La satisfacción que estos días se percibe en la isla es más que comprensible. También el tono del discurso de Curbelo en la inauguración de la que es –sin duda- la obra de mayor importancia acometida en su isla durante todo su largo mandato. Un sueño del pasado convertido en herencia para los gomeros del mañana. Curbelo situó la obra en la secuencia histórica que va de la isla abandonada a su suerte -la del tiempo del quinqué y el ritmo marcado por la salida del sol-, hasta esta infraestructura que simboliza la victoria sobre el aislamiento energético.

 

No hubo exceso de épica, sino memoria, sentido común, agradecimiento y una indisimulada alegría.

 

La interconexión llega en un momento clave para el modelo energético gomero.

 

La isla ha puesto en marcha en los últimos años cinco parques eólicos con una capacidad de generación superior a los 11 megavatios, prácticamente el consumo habitual de la isla. Hasta ahora, una parte muy considerable de esa energía limpia se desperdiciaba por falta de capacidad para integrarla con seguridad en el sistema. A partir de hoy, el cable permite consumir renovables cuando se generan y exportar los excedentes a Tenerife, reduciendo el uso de la central térmica de El Palmar y el consumo de combustibles fósiles. Eso no sólo representa más seguridad en el suministro, también significa una apuesta decidida y coherente por la descarbonización y la transición energética. Que La Gomera envié su electricidad limpia sobrante a Tenerife, una isla aún lastrada por las decisiones erróneas que han mantenido en uso el fuel, es otro acto de justicia, pero esta vez de justicia poética.

 

La inversión, acometida por Red Eléctrica Española, la empresa pública de transporte eléctrico, ha contado con una planificación larga y compleja que explica por qué estas obras no se improvisan ni se anuncian para mañana.

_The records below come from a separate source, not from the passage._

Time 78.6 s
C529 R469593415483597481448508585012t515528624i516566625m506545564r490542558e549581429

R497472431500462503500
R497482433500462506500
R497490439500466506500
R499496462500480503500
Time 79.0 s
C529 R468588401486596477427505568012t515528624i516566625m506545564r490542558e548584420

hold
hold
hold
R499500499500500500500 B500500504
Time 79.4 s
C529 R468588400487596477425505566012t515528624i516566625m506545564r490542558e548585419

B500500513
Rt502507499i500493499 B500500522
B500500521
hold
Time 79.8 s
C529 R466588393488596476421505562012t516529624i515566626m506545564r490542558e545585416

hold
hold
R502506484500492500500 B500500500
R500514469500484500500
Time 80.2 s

Llegan cuando pueden llegar. Y cuando lo hacen, se nota. Conviene subrayarlo porque durante años La Gomera ha esperado esta conexión mientras veía cómo se acumulaban retrasos, informes y prioridades ajenas.

 

La inauguración de ayer es el cierre de una deuda histórica. Y el mejor legado de una larga etapa de modernización de la isla.